The importance of family and everyday materials are underlined in the work of Vaughn Spann. Influenced by his grandparents growing up, Spann spent his childhood learning the craft of working with his hands and becoming a maker.  Everyone in his family knew how to sew and this skill was passed down. Spann reimagines towels, t-shirts, yarn, spray paint, clay, and other objects of the everyday and transforms them into abstract works rich with color and texture.  Spann seeks to contribute to the dialogue of black experience that was once written out of Art History Books.  He is a recent Yale MFA graduate and a recipient of the 2017 Alice Kimball Traveling Fellowship and has shown at the Reginald Lewis Museum in Baltimore and Newark Museum. His work currently appears on the cover of New American Paintings.

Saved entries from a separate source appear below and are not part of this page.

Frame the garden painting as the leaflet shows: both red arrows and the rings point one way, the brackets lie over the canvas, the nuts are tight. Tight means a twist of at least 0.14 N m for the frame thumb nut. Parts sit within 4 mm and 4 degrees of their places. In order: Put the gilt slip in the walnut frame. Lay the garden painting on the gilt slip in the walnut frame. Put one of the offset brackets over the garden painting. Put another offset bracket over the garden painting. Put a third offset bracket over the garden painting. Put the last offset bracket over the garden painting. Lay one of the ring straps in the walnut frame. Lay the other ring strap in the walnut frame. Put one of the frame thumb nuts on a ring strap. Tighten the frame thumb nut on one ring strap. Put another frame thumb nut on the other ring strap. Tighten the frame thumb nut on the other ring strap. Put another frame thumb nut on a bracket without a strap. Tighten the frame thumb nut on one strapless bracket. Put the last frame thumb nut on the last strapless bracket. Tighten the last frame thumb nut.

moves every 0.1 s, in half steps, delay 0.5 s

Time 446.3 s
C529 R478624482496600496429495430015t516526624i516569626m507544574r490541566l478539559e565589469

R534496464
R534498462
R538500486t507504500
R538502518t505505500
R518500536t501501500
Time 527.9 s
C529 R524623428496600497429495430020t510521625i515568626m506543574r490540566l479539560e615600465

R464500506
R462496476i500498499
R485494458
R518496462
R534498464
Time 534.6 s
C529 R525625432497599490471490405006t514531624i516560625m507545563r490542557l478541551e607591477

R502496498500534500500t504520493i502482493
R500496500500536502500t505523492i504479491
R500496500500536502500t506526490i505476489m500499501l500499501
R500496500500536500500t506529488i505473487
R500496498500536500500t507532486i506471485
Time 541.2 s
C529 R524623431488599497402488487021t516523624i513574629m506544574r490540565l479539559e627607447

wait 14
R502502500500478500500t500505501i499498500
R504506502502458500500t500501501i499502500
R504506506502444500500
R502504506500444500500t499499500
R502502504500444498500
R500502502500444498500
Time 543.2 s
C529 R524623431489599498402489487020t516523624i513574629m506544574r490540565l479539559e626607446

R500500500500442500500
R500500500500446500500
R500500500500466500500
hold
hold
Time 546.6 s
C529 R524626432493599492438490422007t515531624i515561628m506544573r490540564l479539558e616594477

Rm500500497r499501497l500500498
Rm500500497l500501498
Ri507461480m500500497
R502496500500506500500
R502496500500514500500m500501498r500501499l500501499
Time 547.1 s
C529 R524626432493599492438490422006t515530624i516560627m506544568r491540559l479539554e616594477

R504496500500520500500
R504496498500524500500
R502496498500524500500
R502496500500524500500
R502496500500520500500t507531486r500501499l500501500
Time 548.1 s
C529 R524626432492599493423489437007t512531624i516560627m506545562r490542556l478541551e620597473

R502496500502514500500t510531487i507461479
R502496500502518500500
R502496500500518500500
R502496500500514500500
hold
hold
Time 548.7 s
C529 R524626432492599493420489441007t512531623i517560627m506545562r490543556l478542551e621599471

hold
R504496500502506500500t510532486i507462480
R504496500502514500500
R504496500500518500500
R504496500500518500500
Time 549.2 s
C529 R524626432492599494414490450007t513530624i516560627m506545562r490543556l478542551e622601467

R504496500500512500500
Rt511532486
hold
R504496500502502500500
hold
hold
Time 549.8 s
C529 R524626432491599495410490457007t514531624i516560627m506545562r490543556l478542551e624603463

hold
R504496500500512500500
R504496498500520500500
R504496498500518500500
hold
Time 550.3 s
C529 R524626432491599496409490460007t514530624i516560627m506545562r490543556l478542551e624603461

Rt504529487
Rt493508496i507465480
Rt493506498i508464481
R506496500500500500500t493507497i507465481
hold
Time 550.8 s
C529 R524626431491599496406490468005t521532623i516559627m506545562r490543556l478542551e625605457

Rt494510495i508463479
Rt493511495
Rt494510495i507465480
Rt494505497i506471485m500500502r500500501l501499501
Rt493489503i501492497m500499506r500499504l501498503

The mission of Jenkins Johnson Projects is to enhance the cultural environment of its community, encourage collaboration, and provide a space for active dialogue. The space welcomes a rotation of guest curators who present exhibitions of international contemporary artists working across disciplines. Upcoming projects include: Least Orthodox Goddess IV curated by Jasmine Wahi; Basil Kincaid, Caroline Kent and Essau McGhee curated by Larry Ossei-Mensah; Enrico Riley; and Rico Gatson.


Founded in 2017, Jenkins Johnson Projects is the first gallery of its kind in Prospect Lefferts Gardens. It engages the local community and celebrates the vibrancy of the neighborhood and greater Brooklyn area. The space is located across the street from Prospect Park at 207 Ocean Avenue in a turn of the century Limestone building, in the Ocean on the Park Historic District. It is on the subway lines B, Q, and S (Franklin Avenue Shuttle) at Prospect Park Station. It is in close proximity to the Brooklyn Museum of Art, the Brooklyn Botanic Garden, and the Brooklyn Public Library. Jenkins Johnson Projects provides an alternate setting for intimate interactions with art and artists.